Pantau - Sekretaris Jenderal Perserikatan Bangsa-Bangsa (PBB) Antonio Guterres mengutuk keras serangan yang menewaskan satu anggota pasukan penjaga perdamaian Prancis dan melukai tiga lainnya dalam misi UNIFIL di Lebanon selatan pada Sabtu (18/4).
Serangan Dinilai Pelanggaran Berat Hukum Internasional
Juru bicara Sekjen PBB, Stephane Dujarric, menyatakan serangan tersebut merupakan pelanggaran serius terhadap hukum humaniter internasional dan resolusi Dewan Keamanan.
"Serangan terhadap pasukan penjaga perdamaian harus dihentikan. Serangan tersebut merupakan pelanggaran berat terhadap hukum humaniter internasional dan Resolusi Dewan Keamanan 1701 (2006) serta dapat dikategorikan sebagai kejahatan perang," ungkapnya.
Serangan terjadi saat pasukan UNIFIL menyelidiki dugaan penempatan alat peledak di jalan antara dua posisi PBB di wilayah operasi Lebanon selatan.
Berdasarkan penilaian awal, pelaku diduga berasal dari kelompok nonnegara yang diidentifikasi sebagai Hizbullah.
PBB Desak Penyelidikan dan Penghormatan Gencatan Senjata
Guterres menyerukan agar semua pihak mematuhi hukum internasional serta menjamin keselamatan personel dan aset PBB.
"Semua serangan terhadap pasukan penjaga perdamaian harus segera diselidiki, dan pihak yang bertanggung jawab harus dituntut secara efektif dan dimintai pertanggungjawaban," tegasnya.

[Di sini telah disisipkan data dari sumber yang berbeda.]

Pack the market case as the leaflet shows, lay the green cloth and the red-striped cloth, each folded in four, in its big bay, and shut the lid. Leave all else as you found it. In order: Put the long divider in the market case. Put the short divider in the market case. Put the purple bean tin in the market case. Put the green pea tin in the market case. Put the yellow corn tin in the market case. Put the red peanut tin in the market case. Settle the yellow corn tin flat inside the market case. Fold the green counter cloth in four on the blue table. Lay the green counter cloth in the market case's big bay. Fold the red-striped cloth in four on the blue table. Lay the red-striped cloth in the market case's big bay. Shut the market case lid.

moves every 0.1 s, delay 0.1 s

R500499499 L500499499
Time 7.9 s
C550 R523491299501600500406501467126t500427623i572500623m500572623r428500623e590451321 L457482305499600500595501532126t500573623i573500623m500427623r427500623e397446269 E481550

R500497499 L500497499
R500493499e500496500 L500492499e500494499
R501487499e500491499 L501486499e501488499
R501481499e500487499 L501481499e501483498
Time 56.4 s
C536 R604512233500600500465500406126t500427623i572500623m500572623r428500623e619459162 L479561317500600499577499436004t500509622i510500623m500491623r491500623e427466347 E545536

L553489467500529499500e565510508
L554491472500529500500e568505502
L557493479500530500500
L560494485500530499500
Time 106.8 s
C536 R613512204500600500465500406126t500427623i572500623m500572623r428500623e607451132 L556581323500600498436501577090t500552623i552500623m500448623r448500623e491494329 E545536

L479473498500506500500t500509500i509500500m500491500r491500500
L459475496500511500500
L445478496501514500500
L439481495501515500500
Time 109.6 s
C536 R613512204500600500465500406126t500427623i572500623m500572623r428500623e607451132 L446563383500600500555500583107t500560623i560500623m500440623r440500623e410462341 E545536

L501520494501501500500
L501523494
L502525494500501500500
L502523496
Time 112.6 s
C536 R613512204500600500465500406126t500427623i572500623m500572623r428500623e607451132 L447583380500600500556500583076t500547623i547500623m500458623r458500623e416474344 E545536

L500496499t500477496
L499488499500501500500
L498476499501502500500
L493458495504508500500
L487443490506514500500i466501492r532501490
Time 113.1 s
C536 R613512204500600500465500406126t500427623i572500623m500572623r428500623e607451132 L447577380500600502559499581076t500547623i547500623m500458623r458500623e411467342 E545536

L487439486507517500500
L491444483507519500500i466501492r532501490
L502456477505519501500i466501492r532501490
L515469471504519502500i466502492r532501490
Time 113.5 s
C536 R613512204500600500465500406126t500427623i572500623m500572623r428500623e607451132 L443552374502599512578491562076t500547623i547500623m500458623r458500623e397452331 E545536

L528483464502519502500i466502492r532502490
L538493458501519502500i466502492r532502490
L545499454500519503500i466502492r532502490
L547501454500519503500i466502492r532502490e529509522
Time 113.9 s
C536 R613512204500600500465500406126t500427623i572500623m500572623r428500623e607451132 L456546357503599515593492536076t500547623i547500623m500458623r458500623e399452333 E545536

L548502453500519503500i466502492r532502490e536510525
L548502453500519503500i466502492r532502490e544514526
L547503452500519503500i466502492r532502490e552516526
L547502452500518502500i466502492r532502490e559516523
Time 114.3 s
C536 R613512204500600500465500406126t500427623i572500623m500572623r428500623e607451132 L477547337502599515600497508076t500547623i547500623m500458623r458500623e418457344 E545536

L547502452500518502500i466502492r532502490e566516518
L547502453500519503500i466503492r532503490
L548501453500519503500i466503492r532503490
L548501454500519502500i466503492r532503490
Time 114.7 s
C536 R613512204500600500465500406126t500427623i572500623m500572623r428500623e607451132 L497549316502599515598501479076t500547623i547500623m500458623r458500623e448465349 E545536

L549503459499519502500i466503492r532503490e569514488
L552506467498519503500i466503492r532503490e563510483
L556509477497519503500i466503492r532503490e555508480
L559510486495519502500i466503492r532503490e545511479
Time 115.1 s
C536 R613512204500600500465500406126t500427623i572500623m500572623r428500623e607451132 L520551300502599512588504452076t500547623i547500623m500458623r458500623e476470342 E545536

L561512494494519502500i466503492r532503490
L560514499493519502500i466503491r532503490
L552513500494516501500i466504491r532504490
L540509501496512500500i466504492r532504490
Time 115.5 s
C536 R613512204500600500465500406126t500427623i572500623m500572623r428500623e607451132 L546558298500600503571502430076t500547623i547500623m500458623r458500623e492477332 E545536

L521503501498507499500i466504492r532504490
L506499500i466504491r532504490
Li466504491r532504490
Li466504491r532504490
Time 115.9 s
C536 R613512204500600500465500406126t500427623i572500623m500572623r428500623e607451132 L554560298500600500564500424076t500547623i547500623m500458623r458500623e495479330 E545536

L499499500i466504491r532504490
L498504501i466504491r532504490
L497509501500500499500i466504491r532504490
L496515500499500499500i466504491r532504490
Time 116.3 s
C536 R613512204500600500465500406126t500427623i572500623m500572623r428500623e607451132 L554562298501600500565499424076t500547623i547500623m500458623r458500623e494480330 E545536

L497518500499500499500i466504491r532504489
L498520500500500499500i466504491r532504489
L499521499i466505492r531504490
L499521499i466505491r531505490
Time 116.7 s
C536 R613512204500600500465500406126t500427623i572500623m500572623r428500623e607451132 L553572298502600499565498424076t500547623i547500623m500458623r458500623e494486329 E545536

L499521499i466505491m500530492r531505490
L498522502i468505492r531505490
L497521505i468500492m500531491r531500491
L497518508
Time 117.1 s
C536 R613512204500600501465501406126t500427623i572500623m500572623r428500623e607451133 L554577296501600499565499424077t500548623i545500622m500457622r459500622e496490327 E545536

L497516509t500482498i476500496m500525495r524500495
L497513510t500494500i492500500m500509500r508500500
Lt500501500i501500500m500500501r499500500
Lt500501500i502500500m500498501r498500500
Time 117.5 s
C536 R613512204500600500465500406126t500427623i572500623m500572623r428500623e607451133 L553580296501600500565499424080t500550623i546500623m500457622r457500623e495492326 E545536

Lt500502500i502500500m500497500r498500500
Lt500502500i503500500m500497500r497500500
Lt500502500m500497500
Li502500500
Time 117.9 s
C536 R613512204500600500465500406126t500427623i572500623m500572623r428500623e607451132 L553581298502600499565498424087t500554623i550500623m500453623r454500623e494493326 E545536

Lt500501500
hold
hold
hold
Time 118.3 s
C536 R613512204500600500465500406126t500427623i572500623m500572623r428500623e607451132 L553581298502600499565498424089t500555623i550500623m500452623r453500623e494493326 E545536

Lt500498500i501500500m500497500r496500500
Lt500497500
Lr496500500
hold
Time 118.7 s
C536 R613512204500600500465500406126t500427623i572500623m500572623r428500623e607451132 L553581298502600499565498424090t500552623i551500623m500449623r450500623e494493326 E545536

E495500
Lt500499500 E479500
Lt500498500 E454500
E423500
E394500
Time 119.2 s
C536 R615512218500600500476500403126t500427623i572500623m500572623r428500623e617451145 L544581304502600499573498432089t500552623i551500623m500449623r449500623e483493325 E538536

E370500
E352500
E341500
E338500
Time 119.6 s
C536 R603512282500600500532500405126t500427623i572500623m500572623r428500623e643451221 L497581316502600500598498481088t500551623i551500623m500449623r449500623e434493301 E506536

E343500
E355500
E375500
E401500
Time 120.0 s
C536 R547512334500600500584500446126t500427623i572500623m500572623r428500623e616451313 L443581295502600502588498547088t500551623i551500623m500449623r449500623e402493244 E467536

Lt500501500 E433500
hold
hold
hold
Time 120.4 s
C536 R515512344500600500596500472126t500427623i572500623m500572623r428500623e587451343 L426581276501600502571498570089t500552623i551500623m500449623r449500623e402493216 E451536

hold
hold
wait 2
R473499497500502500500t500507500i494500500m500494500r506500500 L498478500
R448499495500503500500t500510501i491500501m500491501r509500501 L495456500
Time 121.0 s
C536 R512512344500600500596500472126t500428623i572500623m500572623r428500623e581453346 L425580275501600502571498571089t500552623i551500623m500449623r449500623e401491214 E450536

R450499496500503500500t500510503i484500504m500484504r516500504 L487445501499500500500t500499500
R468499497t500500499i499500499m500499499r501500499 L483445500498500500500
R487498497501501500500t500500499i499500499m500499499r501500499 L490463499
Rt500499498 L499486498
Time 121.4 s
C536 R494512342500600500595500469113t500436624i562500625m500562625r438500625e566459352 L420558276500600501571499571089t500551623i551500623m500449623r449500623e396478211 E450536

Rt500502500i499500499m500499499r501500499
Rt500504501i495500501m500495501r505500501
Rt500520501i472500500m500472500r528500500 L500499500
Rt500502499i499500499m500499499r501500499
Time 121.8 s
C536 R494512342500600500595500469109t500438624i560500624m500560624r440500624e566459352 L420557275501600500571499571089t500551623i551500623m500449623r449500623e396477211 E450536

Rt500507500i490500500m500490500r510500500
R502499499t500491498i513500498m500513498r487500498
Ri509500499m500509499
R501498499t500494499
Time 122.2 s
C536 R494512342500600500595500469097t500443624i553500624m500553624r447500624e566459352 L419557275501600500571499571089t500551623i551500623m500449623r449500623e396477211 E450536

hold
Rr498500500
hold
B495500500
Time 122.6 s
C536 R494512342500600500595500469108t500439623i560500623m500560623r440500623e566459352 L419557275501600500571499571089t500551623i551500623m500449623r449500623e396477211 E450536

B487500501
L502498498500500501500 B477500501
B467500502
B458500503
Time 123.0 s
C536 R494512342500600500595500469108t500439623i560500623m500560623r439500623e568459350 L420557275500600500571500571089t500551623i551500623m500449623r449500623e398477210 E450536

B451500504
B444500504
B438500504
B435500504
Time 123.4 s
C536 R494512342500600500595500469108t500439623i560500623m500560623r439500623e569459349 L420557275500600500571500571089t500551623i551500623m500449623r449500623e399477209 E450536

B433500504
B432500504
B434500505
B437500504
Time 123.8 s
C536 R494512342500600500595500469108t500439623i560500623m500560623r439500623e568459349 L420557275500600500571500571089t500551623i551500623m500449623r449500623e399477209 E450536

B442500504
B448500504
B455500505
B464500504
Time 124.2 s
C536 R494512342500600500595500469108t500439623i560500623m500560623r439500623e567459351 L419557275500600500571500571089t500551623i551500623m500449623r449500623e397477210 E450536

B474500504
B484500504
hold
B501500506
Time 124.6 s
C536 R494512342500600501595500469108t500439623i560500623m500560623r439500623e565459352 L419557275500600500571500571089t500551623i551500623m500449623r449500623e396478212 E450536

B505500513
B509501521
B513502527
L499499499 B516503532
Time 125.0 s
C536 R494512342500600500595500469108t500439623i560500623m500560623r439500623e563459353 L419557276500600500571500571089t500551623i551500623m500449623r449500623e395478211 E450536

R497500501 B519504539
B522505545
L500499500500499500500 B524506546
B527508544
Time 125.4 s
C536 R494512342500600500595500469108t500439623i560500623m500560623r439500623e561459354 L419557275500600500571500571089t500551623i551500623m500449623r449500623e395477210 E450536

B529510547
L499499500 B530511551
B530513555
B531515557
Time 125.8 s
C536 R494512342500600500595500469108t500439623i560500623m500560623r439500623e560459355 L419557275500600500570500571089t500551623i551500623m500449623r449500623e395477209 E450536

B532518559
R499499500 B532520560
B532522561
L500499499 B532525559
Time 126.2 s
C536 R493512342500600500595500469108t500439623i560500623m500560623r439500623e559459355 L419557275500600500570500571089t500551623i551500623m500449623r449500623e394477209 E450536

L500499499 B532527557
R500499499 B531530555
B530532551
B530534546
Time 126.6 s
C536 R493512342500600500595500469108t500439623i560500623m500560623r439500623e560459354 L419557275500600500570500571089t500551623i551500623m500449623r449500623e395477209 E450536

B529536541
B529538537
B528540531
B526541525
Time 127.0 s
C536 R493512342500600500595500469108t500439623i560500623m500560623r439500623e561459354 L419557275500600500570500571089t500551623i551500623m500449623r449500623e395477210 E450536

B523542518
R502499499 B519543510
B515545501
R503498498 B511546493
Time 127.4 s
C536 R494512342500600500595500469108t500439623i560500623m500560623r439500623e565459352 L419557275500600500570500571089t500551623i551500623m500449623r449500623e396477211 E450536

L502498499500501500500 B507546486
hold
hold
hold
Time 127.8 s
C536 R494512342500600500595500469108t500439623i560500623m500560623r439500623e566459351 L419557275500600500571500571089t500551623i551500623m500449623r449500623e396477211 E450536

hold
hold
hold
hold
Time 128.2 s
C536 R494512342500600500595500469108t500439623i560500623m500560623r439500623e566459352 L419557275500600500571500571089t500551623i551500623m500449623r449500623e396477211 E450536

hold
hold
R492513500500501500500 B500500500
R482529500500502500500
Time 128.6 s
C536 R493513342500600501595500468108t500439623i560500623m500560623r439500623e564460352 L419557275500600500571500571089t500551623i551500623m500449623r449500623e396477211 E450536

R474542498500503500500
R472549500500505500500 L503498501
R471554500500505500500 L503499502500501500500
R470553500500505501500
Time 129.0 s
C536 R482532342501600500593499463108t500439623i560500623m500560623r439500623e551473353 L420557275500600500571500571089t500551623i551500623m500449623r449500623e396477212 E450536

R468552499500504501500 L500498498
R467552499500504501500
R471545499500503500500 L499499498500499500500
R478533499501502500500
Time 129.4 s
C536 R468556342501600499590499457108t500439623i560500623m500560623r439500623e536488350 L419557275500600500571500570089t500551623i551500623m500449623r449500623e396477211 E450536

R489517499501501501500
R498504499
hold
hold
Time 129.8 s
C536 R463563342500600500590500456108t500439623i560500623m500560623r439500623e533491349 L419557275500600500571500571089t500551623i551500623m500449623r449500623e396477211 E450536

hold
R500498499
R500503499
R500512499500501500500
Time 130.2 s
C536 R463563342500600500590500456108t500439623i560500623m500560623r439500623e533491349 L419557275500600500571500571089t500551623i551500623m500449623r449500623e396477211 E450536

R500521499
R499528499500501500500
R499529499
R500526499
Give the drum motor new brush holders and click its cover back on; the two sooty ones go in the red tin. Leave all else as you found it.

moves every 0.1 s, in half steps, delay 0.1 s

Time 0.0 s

Insiden ini menjadi kejadian ketiga dalam beberapa pekan terakhir yang menewaskan personel penjaga perdamaian UNIFIL, meskipun gencatan senjata selama 10 hari telah diumumkan pada 16 April.
PBB juga mendesak semua pihak untuk menghormati gencatan senjata dan menghentikan aksi kekerasan di wilayah tersebut.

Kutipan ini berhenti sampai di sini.